History

Bangladesh
- Name: BNS Durjoy
- Commissioned: 10 September 1982
- Decommissioned: 1995
- In service: 1982-1995
- Status: Damaged

General characteristics
- Class & type: Type 037-class submarine chaser
- Displacement: 400 tonnes
- Length: 58.8 m (192 ft 11 in)
- Beam: 7.2 m (23 ft 7 in)
- Draught: 2.2 m (7 ft 3 in)
- Propulsion: 4 × Diesel engine, 4,000 hp (3,000 kW) 4 × shafts
- Speed: 30.5 knots (56.5 km/h)
- Range: 1,300 nmi (2,400 km) at 15 knots
- Complement: 70 personnel
- Sensors & processing systems: 1 × Pot Head surface search radar; 1 × SJD-3 telescoping high frequency active sonar;
- Armament: 2 x twin 57mm 70-cal Type 76 DP guns; 2 x twin 25mm 60cal Type 61 guns; 4 x RBU-1200 (Type 81) (5-barrel) ASW rockets; 2 x depth charge rails with 18 depth charges;
- Notes: Pennant Number: P 811

= BNS Durjoy (1982) =

Bangladesh Submarine

BNS Durjoy was a Type 037-class submarine chaser of the Bangladesh Navy, where she served from 1982 to 1995.

==Design==

Powered by four 4,000 hp PCR/Kolomna Type 9-D-8 diesel engines that drive four propellers, Durjoy had a maximum speed of 30.5 kn. She had a range of 1,300 nmi at 15 kn.

===Armament===
The ship's primary armament consisted of two twin 57 mm guns. Anti-aircraft armament consisted of two twin 25 mm guns. For anti-submarine warfare (ASW), she was equipped with four RBU-1200 anti-submarine rocket launchers and two depth charge racks with 18 depth charges. She could carry up to 12 mines.

===Electronics===
Durjoy was equipped with one Pot Head radar for surface search. For ASW operations, she uses Chinese SJD-3 telescoping high frequency active sonar. Instead of being fixed to the hull, SJD-3 has a telescoping arm, so when not in use, the sonar is stored in the hull, and when deployed, the sonar is lowered into water several meter below the hull, thus increasing the detection range by avoiding buffeting generated by the hull.

==Career==
The ship was purchased for 232 million Bangladeshi taka ($11.5M in 1982).

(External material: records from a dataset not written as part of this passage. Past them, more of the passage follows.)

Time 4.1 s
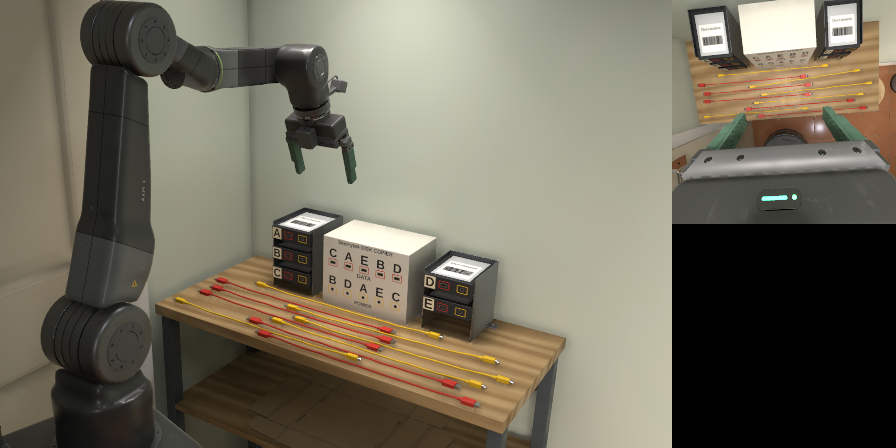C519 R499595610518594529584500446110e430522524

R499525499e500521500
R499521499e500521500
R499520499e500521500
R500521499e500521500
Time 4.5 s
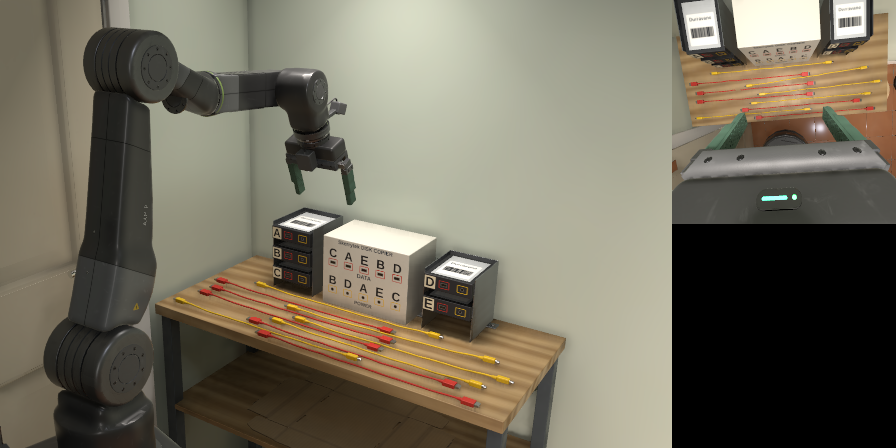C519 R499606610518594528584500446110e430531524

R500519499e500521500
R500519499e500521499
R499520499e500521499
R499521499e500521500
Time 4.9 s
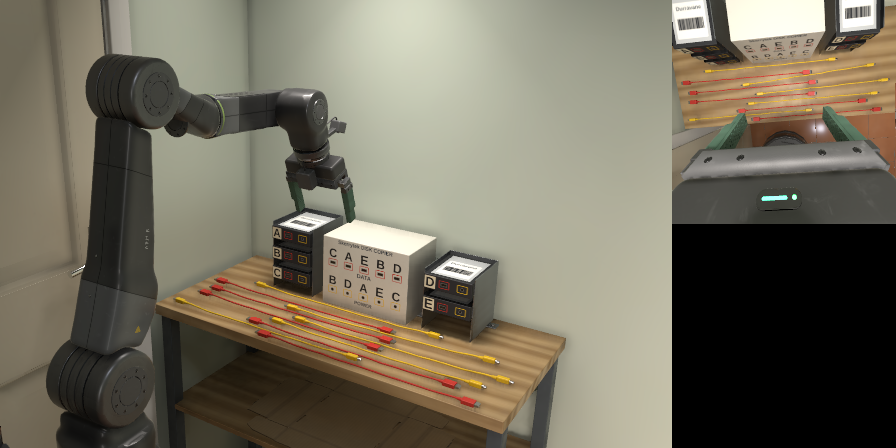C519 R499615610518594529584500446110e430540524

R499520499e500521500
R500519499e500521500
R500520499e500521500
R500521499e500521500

She was commissioned into the Bangladesh Navy as Durjoy on 10 September 1982. She was based at Chittagong, as part of Escort Squadron 81.

Durjoy was damaged in the April 1991 Bangladesh cyclone and was subsequently repaired.

In 1995, she was damaged beyond repair. After serving the Bangladesh Navy for about twelve years, the ship was decommissioned.